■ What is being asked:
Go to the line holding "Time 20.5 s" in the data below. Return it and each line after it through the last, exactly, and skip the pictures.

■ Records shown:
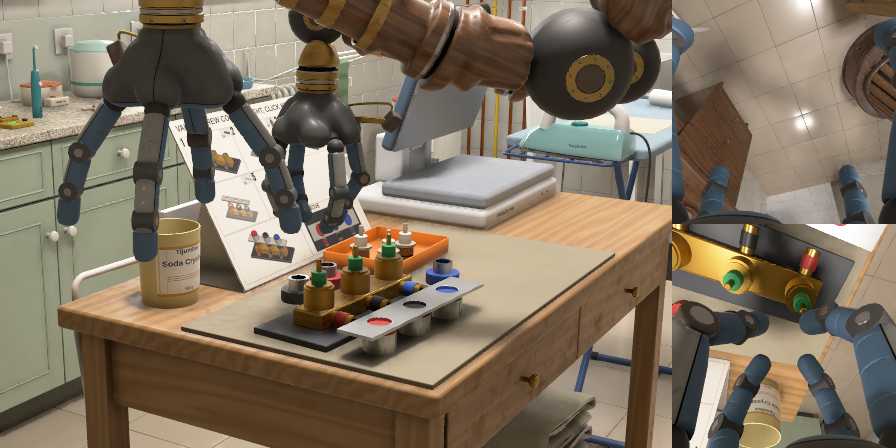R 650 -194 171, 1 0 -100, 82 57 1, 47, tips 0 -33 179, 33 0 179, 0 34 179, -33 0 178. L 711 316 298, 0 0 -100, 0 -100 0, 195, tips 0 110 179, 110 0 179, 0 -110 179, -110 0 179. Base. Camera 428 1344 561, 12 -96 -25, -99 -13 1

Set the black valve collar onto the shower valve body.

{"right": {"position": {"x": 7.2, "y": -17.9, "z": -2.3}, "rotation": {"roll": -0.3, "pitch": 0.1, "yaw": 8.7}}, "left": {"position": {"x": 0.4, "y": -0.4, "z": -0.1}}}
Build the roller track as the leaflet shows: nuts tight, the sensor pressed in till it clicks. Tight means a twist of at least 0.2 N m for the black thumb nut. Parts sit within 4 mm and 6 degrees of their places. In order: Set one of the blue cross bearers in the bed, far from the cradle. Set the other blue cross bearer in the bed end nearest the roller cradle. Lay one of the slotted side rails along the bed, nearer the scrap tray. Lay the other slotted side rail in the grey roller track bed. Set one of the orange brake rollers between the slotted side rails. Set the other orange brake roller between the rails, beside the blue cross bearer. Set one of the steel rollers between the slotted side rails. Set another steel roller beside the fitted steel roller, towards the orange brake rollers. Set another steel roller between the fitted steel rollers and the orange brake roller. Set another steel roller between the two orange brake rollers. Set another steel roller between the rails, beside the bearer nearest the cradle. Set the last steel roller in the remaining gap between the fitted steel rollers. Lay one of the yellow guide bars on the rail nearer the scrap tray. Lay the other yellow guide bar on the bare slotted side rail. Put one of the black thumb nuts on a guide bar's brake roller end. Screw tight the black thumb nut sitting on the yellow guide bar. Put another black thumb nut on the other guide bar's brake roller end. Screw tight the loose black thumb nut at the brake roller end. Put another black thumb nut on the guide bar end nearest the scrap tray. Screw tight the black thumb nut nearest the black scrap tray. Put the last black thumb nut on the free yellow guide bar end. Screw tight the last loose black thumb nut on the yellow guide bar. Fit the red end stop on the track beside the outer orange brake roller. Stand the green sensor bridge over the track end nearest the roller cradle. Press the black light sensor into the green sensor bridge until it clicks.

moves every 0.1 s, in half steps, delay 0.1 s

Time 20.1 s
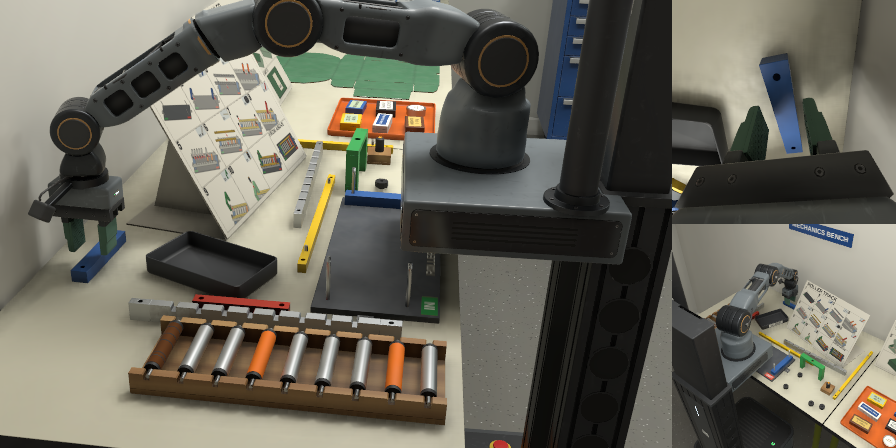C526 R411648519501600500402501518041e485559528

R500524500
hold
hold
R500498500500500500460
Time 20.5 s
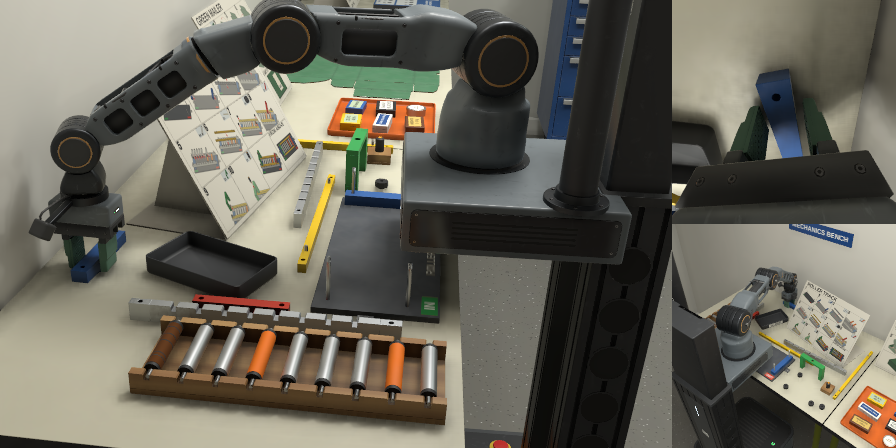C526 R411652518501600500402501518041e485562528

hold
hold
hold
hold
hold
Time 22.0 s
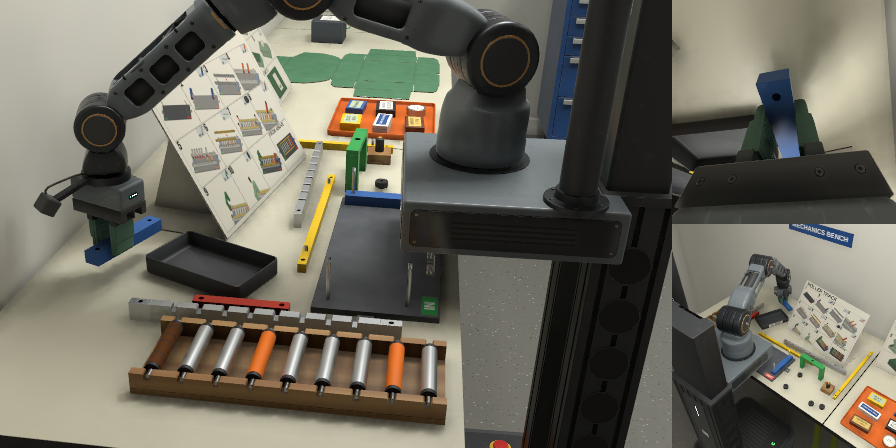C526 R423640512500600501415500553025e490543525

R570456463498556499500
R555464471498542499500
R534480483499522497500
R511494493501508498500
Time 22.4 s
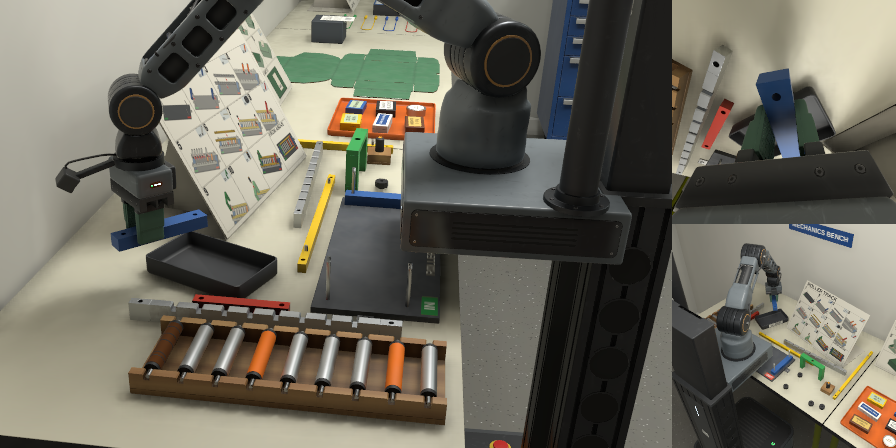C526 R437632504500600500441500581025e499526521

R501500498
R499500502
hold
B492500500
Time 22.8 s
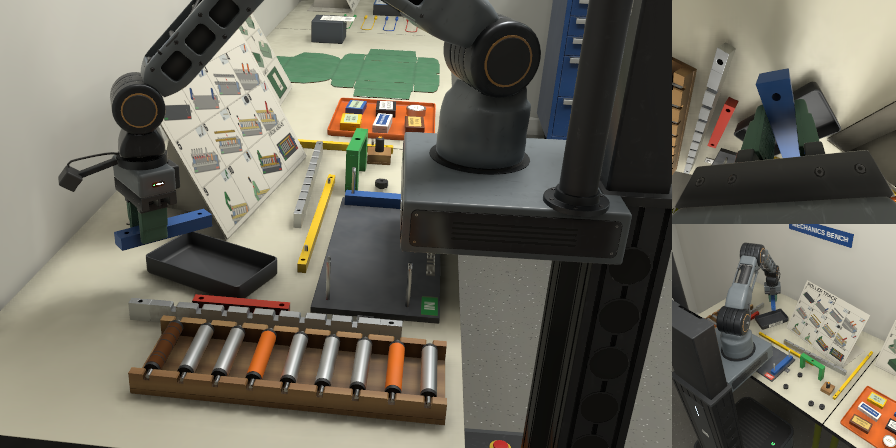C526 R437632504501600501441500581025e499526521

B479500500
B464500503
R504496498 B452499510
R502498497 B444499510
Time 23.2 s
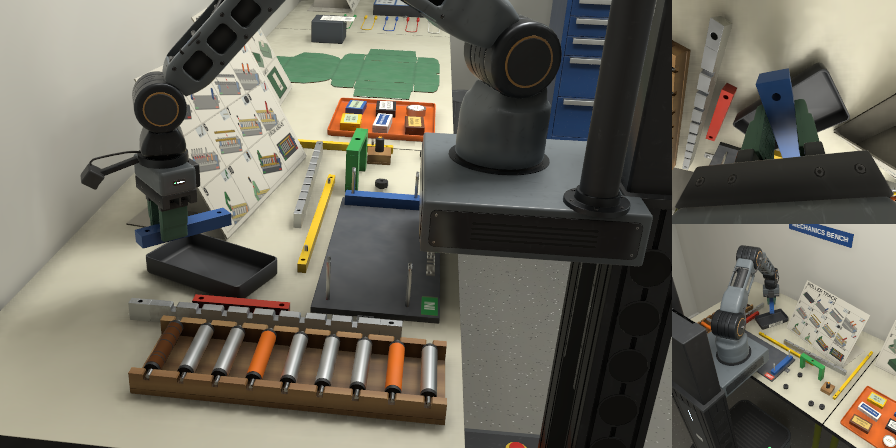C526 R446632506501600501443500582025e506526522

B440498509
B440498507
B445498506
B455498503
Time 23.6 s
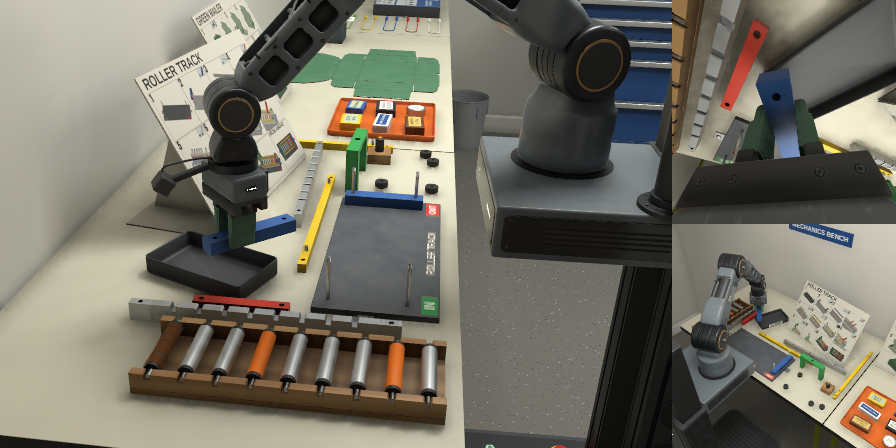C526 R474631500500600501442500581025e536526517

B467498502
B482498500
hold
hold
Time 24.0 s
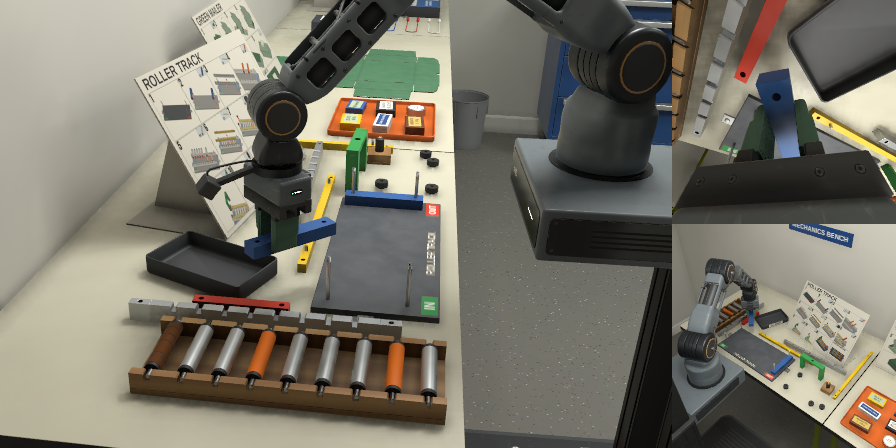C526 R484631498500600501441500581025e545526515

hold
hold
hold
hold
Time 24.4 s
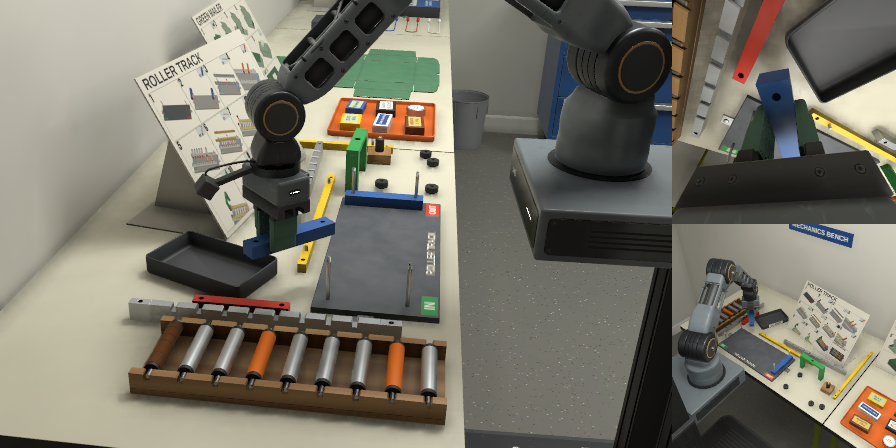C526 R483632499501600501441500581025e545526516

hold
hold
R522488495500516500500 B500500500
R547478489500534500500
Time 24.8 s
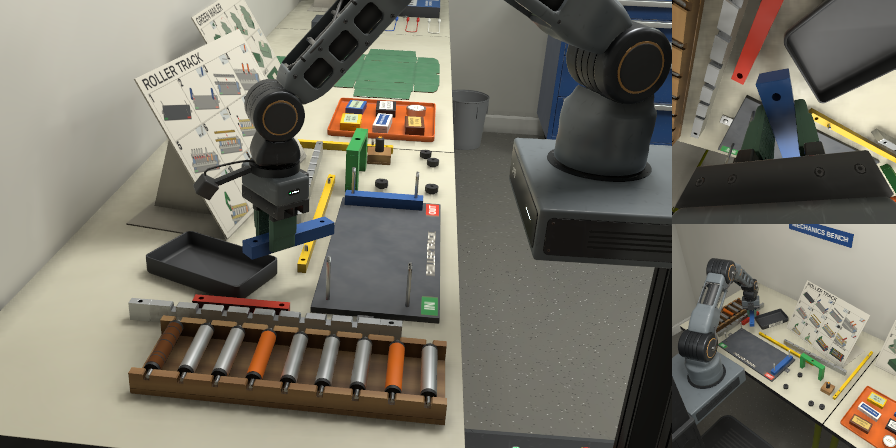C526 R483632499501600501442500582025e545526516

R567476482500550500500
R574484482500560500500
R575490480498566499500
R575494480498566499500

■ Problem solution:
Time 20.5 s
C526 R411652518501600500402501518041e485562528

hold
hold
hold
hold
hold
Time 22.0 s
C526 R423640512500600501415500553025e490543525

R570456463498556499500
R555464471498542499500
R534480483499522497500
R511494493501508498500
Time 22.4 s
C526 R437632504500600500441500581025e499526521

R501500498
R499500502
hold
B492500500
Time 22.8 s
C526 R437632504501600501441500581025e499526521

B479500500
B464500503
R504496498 B452499510
R502498497 B444499510
Time 23.2 s
C526 R446632506501600501443500582025e506526522

B440498509
B440498507
B445498506
B455498503
Time 23.6 s
C526 R474631500500600501442500581025e536526517

B467498502
B482498500
hold
hold
Time 24.0 s
C526 R484631498500600501441500581025e545526515

hold
hold
hold
hold
Time 24.4 s
C526 R483632499501600501441500581025e545526516

hold
hold
R522488495500516500500 B500500500
R547478489500534500500
Time 24.8 s
C526 R483632499501600501442500582025e545526516

R567476482500550500500
R574484482500560500500
R575490480498566499500
R575494480498566499500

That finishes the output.